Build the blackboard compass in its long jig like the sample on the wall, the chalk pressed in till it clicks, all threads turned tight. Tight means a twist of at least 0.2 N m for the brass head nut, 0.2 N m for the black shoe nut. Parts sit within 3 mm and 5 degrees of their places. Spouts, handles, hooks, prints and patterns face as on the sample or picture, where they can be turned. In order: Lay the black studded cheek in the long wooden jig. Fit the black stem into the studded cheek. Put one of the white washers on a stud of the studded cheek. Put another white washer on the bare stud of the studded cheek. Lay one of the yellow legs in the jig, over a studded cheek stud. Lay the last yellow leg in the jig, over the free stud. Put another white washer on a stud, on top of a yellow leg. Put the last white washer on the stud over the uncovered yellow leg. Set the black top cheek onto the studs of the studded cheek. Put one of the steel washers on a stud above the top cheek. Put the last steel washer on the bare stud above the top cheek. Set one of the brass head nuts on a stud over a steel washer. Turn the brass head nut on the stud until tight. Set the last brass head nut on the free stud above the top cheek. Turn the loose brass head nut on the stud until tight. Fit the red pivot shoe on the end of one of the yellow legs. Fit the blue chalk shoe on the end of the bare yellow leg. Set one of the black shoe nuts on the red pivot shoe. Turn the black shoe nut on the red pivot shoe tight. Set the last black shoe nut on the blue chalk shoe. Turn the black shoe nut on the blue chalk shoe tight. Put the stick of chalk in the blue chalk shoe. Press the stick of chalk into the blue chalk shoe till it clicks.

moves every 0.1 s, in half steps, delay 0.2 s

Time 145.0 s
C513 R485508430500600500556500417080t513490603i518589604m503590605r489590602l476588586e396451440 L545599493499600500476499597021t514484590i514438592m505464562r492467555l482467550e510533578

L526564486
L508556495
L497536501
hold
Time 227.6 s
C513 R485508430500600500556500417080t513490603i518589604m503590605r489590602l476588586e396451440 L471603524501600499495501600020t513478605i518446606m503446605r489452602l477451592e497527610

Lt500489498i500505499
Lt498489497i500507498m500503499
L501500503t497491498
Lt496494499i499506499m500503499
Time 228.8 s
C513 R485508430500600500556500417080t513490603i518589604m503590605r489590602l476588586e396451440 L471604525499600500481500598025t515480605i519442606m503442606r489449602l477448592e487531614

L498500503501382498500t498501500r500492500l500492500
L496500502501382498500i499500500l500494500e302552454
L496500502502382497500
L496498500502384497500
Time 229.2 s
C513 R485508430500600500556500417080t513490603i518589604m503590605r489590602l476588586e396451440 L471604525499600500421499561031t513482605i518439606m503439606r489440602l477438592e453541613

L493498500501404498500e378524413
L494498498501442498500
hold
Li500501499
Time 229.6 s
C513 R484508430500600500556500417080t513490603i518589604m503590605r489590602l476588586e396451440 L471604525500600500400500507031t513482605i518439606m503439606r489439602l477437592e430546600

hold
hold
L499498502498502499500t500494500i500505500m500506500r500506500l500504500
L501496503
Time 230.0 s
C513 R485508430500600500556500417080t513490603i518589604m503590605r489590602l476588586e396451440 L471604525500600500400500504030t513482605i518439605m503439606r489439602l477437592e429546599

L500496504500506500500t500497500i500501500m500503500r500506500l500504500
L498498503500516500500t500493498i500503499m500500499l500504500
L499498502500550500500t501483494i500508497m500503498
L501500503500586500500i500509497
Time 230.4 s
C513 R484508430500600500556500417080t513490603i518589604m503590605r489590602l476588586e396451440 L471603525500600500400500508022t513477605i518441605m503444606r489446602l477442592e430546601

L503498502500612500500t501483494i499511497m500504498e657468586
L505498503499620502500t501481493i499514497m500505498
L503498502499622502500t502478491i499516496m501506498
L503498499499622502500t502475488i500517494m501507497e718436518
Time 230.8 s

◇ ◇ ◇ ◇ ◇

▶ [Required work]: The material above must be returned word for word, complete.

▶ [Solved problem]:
Build the blackboard compass in its long jig like the sample on the wall, the chalk pressed in till it clicks, all threads turned tight. Tight means a twist of at least 0.2 N m for the brass head nut, 0.2 N m for the black shoe nut. Parts sit within 3 mm and 5 degrees of their places. Spouts, handles, hooks, prints and patterns face as on the sample or picture, where they can be turned. In order: Lay the black studded cheek in the long wooden jig. Fit the black stem into the studded cheek. Put one of the white washers on a stud of the studded cheek. Put another white washer on the bare stud of the studded cheek. Lay one of the yellow legs in the jig, over a studded cheek stud. Lay the last yellow leg in the jig, over the free stud. Put another white washer on a stud, on top of a yellow leg. Put the last white washer on the stud over the uncovered yellow leg. Set the black top cheek onto the studs of the studded cheek. Put one of the steel washers on a stud above the top cheek. Put the last steel washer on the bare stud above the top cheek. Set one of the brass head nuts on a stud over a steel washer. Turn the brass head nut on the stud until tight. Set the last brass head nut on the free stud above the top cheek. Turn the loose brass head nut on the stud until tight. Fit the red pivot shoe on the end of one of the yellow legs. Fit the blue chalk shoe on the end of the bare yellow leg. Set one of the black shoe nuts on the red pivot shoe. Turn the black shoe nut on the red pivot shoe tight. Set the last black shoe nut on the blue chalk shoe. Turn the black shoe nut on the blue chalk shoe tight. Put the stick of chalk in the blue chalk shoe. Press the stick of chalk into the blue chalk shoe till it clicks.

moves every 0.1 s, in half steps, delay 0.2 s

Time 145.0 s
C513 R485508430500600500556500417080t513490603i518589604m503590605r489590602l476588586e396451440 L545599493499600500476499597021t514484590i514438592m505464562r492467555l482467550e510533578

L526564486
L508556495
L497536501
hold
Time 227.6 s
C513 R485508430500600500556500417080t513490603i518589604m503590605r489590602l476588586e396451440 L471603524501600499495501600020t513478605i518446606m503446605r489452602l477451592e497527610

Lt500489498i500505499
Lt498489497i500507498m500503499
L501500503t497491498
Lt496494499i499506499m500503499
Time 228.8 s
C513 R485508430500600500556500417080t513490603i518589604m503590605r489590602l476588586e396451440 L471604525499600500481500598025t515480605i519442606m503442606r489449602l477448592e487531614

L498500503501382498500t498501500r500492500l500492500
L496500502501382498500i499500500l500494500e302552454
L496500502502382497500
L496498500502384497500
Time 229.2 s
C513 R485508430500600500556500417080t513490603i518589604m503590605r489590602l476588586e396451440 L471604525499600500421499561031t513482605i518439606m503439606r489440602l477438592e453541613

L493498500501404498500e378524413
L494498498501442498500
hold
Li500501499
Time 229.6 s
C513 R484508430500600500556500417080t513490603i518589604m503590605r489590602l476588586e396451440 L471604525500600500400500507031t513482605i518439606m503439606r489439602l477437592e430546600

hold
hold
L499498502498502499500t500494500i500505500m500506500r500506500l500504500
L501496503
Time 230.0 s
C513 R485508430500600500556500417080t513490603i518589604m503590605r489590602l476588586e396451440 L471604525500600500400500504030t513482605i518439605m503439606r489439602l477437592e429546599

L500496504500506500500t500497500i500501500m500503500r500506500l500504500
L498498503500516500500t500493498i500503499m500500499l500504500
L499498502500550500500t501483494i500508497m500503498
L501500503500586500500i500509497
Time 230.4 s
C513 R484508430500600500556500417080t513490603i518589604m503590605r489590602l476588586e396451440 L471603525500600500400500508022t513477605i518441605m503444606r489446602l477442592e430546601

L503498502500612500500t501483494i499511497m500504498e657468586
L505498503499620502500t501481493i499514497m500505498
L503498502499622502500t502478491i499516496m501506498
L503498499499622502500t502475488i500517494m501507497e718436518
Time 230.8 s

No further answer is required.